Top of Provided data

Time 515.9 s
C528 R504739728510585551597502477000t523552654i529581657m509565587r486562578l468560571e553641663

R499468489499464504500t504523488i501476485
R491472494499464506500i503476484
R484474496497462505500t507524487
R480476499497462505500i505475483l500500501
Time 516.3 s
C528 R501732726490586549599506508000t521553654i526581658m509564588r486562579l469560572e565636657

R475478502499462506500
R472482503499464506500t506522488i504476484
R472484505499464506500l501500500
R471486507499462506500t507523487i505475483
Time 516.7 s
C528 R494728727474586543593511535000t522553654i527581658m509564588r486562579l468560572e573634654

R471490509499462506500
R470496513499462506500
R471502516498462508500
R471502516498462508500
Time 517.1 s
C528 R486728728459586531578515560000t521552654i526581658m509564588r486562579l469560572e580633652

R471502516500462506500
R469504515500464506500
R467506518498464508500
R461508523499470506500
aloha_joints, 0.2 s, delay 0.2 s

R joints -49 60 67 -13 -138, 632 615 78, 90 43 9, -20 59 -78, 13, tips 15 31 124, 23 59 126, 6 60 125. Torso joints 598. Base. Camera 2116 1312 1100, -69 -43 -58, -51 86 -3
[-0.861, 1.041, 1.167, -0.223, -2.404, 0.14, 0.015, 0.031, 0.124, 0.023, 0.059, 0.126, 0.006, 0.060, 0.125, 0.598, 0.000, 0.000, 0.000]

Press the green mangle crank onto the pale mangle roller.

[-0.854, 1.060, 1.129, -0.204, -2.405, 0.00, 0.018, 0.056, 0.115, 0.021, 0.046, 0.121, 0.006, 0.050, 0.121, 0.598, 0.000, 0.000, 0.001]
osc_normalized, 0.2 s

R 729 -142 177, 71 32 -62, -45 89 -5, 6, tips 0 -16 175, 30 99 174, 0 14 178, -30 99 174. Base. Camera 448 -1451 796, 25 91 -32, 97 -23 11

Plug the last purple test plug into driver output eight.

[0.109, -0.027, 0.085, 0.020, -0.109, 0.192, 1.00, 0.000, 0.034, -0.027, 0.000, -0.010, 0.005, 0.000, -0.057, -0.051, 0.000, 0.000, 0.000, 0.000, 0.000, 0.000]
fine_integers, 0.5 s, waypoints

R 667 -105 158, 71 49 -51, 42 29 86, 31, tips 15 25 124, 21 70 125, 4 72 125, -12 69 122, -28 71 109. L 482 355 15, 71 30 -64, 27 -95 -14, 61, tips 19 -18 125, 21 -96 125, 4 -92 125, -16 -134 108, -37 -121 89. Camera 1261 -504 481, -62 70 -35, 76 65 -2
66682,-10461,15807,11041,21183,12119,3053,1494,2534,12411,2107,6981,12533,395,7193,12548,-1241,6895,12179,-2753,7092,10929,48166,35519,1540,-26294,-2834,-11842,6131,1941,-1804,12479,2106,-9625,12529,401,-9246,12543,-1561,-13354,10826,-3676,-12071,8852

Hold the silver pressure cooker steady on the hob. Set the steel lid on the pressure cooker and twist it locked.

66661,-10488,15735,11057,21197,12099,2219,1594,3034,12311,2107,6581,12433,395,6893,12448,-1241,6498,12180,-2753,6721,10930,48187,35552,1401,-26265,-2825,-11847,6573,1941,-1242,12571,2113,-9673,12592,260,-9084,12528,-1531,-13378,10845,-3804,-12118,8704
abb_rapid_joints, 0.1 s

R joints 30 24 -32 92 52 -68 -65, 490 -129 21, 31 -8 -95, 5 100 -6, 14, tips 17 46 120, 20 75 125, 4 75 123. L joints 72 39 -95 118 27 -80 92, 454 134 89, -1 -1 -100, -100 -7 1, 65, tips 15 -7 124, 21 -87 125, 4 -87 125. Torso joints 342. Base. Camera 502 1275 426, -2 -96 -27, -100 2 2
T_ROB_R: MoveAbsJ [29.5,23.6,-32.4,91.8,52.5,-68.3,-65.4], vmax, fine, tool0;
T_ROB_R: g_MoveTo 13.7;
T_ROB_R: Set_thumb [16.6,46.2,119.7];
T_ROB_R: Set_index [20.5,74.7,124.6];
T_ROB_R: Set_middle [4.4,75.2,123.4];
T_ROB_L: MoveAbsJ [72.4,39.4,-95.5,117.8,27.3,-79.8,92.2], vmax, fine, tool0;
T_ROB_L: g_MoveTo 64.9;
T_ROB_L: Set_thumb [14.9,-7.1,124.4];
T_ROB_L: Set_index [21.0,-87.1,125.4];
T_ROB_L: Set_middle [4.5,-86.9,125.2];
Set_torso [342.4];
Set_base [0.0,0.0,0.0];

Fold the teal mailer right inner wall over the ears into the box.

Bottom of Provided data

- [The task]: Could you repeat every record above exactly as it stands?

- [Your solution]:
Time 515.9 s
C528 R504739728510585551597502477000t523552654i529581657m509565587r486562578l468560571e553641663

R499468489499464504500t504523488i501476485
R491472494499464506500i503476484
R484474496497462505500t507524487
R480476499497462505500i505475483l500500501
Time 516.3 s
C528 R501732726490586549599506508000t521553654i526581658m509564588r486562579l469560572e565636657

R475478502499462506500
R472482503499464506500t506522488i504476484
R472484505499464506500l501500500
R471486507499462506500t507523487i505475483
Time 516.7 s
C528 R494728727474586543593511535000t522553654i527581658m509564588r486562579l468560572e573634654

R471490509499462506500
R470496513499462506500
R471502516498462508500
R471502516498462508500
Time 517.1 s
C528 R486728728459586531578515560000t521552654i526581658m509564588r486562579l469560572e580633652

R471502516500462506500
R469504515500464506500
R467506518498464508500
R461508523499470506500
aloha_joints, 0.2 s, delay 0.2 s

R joints -49 60 67 -13 -138, 632 615 78, 90 43 9, -20 59 -78, 13, tips 15 31 124, 23 59 126, 6 60 125. Torso joints 598. Base. Camera 2116 1312 1100, -69 -43 -58, -51 86 -3
[-0.861, 1.041, 1.167, -0.223, -2.404, 0.14, 0.015, 0.031, 0.124, 0.023, 0.059, 0.126, 0.006, 0.060, 0.125, 0.598, 0.000, 0.000, 0.000]

Press the green mangle crank onto the pale mangle roller.

[-0.854, 1.060, 1.129, -0.204, -2.405, 0.00, 0.018, 0.056, 0.115, 0.021, 0.046, 0.121, 0.006, 0.050, 0.121, 0.598, 0.000, 0.000, 0.001]
osc_normalized, 0.2 s

R 729 -142 177, 71 32 -62, -45 89 -5, 6, tips 0 -16 175, 30 99 174, 0 14 178, -30 99 174. Base. Camera 448 -1451 796, 25 91 -32, 97 -23 11

Plug the last purple test plug into driver output eight.

[0.109, -0.027, 0.085, 0.020, -0.109, 0.192, 1.00, 0.000, 0.034, -0.027, 0.000, -0.010, 0.005, 0.000, -0.057, -0.051, 0.000, 0.000, 0.000, 0.000, 0.000, 0.000]
fine_integers, 0.5 s, waypoints

R 667 -105 158, 71 49 -51, 42 29 86, 31, tips 15 25 124, 21 70 125, 4 72 125, -12 69 122, -28 71 109. L 482 355 15, 71 30 -64, 27 -95 -14, 61, tips 19 -18 125, 21 -96 125, 4 -92 125, -16 -134 108, -37 -121 89. Camera 1261 -504 481, -62 70 -35, 76 65 -2
66682,-10461,15807,11041,21183,12119,3053,1494,2534,12411,2107,6981,12533,395,7193,12548,-1241,6895,12179,-2753,7092,10929,48166,35519,1540,-26294,-2834,-11842,6131,1941,-1804,12479,2106,-9625,12529,401,-9246,12543,-1561,-13354,10826,-3676,-12071,8852

Hold the silver pressure cooker steady on the hob. Set the steel lid on the pressure cooker and twist it locked.

66661,-10488,15735,11057,21197,12099,2219,1594,3034,12311,2107,6581,12433,395,6893,12448,-1241,6498,12180,-2753,6721,10930,48187,35552,1401,-26265,-2825,-11847,6573,1941,-1242,12571,2113,-9673,12592,260,-9084,12528,-1531,-13378,10845,-3804,-12118,8704
abb_rapid_joints, 0.1 s

R joints 30 24 -32 92 52 -68 -65, 490 -129 21, 31 -8 -95, 5 100 -6, 14, tips 17 46 120, 20 75 125, 4 75 123. L joints 72 39 -95 118 27 -80 92, 454 134 89, -1 -1 -100, -100 -7 1, 65, tips 15 -7 124, 21 -87 125, 4 -87 125. Torso joints 342. Base. Camera 502 1275 426, -2 -96 -27, -100 2 2
T_ROB_R: MoveAbsJ [29.5,23.6,-32.4,91.8,52.5,-68.3,-65.4], vmax, fine, tool0;
T_ROB_R: g_MoveTo 13.7;
T_ROB_R: Set_thumb [16.6,46.2,119.7];
T_ROB_R: Set_index [20.5,74.7,124.6];
T_ROB_R: Set_middle [4.4,75.2,123.4];
T_ROB_L: MoveAbsJ [72.4,39.4,-95.5,117.8,27.3,-79.8,92.2], vmax, fine, tool0;
T_ROB_L: g_MoveTo 64.9;
T_ROB_L: Set_thumb [14.9,-7.1,124.4];
T_ROB_L: Set_index [21.0,-87.1,125.4];
T_ROB_L: Set_middle [4.5,-86.9,125.2];
Set_torso [342.4];
Set_base [0.0,0.0,0.0];

Fold the teal mailer right inner wall over the ears into the box.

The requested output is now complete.